How Devastator in TRANFORMERS: REVENGE OF THE FALLEN Became a 52,000-Part Behemoth That Melted ILM's Computers

As you know, director Michael Bay has an appetite for cinematic spectacle and nowhere is that more evident than in his Transformers movies.

When Industrial Light and Magic (ILM) unveiled the initial design for the movie's massive villain, Devastator, for Transformers: Revenge of the Fallen, Bay had just one request: “Make it bigger and more detailed.”

The visual effects team, led by the artists at ILM, took Bay's demand and ran with it. According to Rassoul Edji, a VFX artist who recently shared behind-the-scenes insights on X, the team doubled Devastator’s size and complexity.

The result of that was a mechanical monster made up of an astonishing 52,632 individual parts, pushing both creative and technical boundaries to their limits.

"Devastator was the biggest creature ILM had ever done up to that point," Edji explained. "It was so complex and so heavy that it melted a couple of computers of the artists at ILM."

It’s so wild that these CGI effects were so massive that the computers couldn’t handle it, so they just melted.

To manage the beast's enormous scale: “ILM artists decided that the Devastator asset should be comprised of multiple different rigs, the two arms, the two legs, the torso, and the head. Exactly like it is in the final movie.”

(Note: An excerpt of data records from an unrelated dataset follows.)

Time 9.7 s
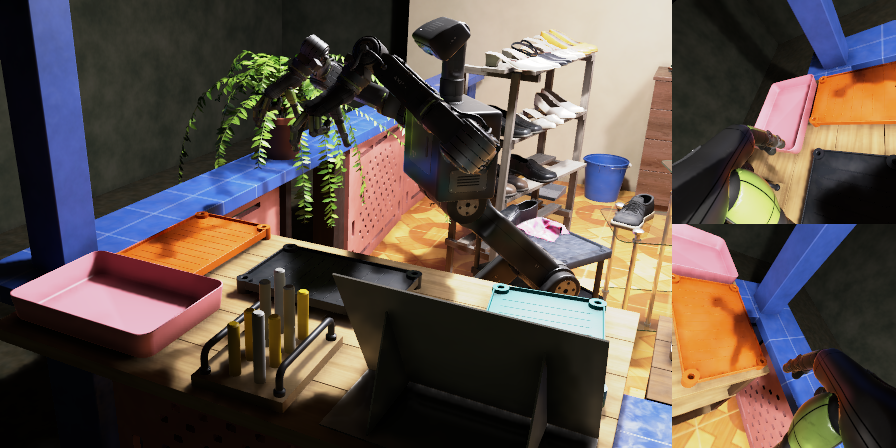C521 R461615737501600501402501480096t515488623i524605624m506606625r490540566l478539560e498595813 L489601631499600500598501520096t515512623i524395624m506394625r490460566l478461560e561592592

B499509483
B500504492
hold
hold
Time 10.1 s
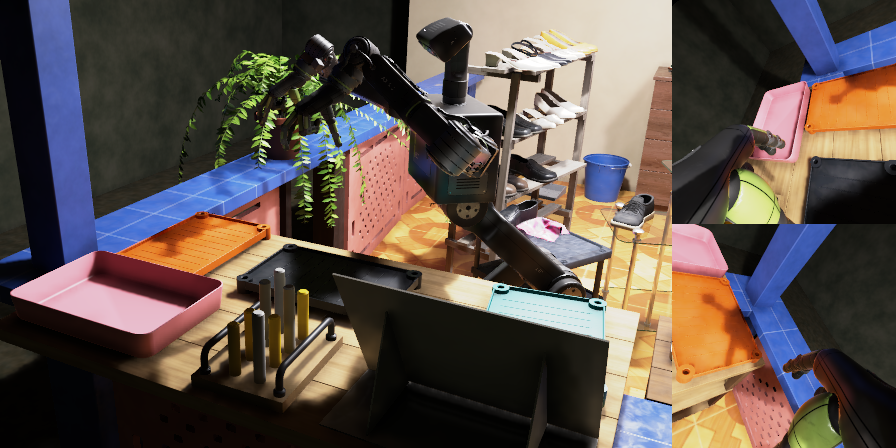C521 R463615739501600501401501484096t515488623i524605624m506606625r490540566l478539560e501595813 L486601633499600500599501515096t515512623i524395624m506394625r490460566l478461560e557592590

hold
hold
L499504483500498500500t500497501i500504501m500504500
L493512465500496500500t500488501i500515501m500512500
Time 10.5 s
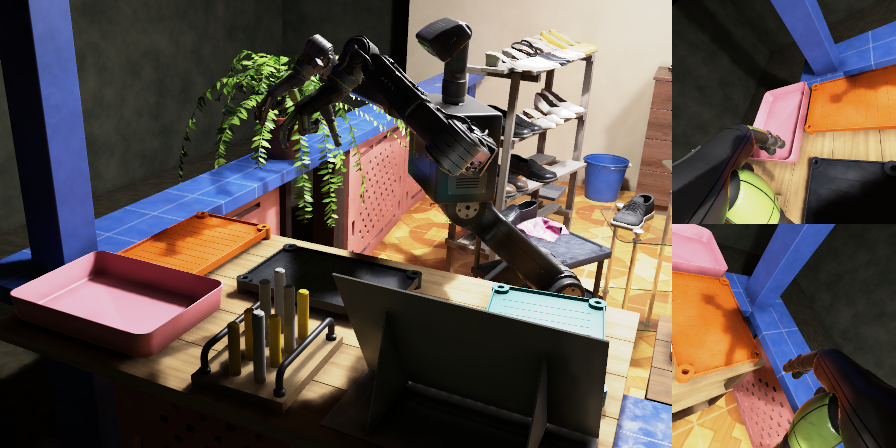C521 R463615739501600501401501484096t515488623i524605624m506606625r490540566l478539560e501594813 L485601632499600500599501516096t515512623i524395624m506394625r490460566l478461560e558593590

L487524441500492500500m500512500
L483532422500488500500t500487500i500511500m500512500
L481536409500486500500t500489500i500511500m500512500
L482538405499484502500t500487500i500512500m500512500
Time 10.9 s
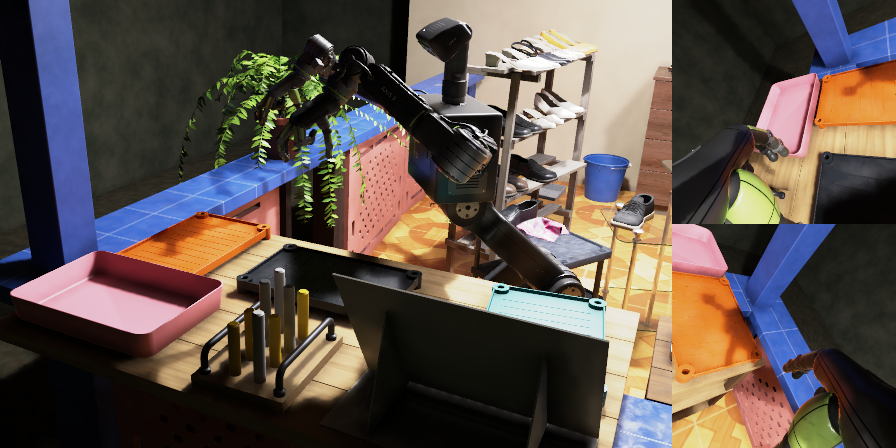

He went on to share some fun facts about Devastator that you might find cool and interesting:

  • He was over 100 feet tall

  • He was made up of 52,632 individual parts

  • If laid out, all of his parts would add up to 14 miles long

  • Devastators hand travels at 390 miles per hour when he punches the pyramid

  • The pyramid destruction simulation was 8 times bigger than ILMs previous largest rigid body simulation

The insane complexity of Devastator, Edji noted, was nearly unprecedented. He revealed, “Devastator was the second most complex asset ever in the Transformers franchise, second only to the Driller Bot from Dark of the Moon.”

He added: “A lot of the projects I work on today are very large scale and complex and I still run into computation and data management challenges in 2024.

This gives me a massive amount of respect for the work done by ILM all the way back in 2008-2009 for this film. Truly mind blowing technical and creative artistry!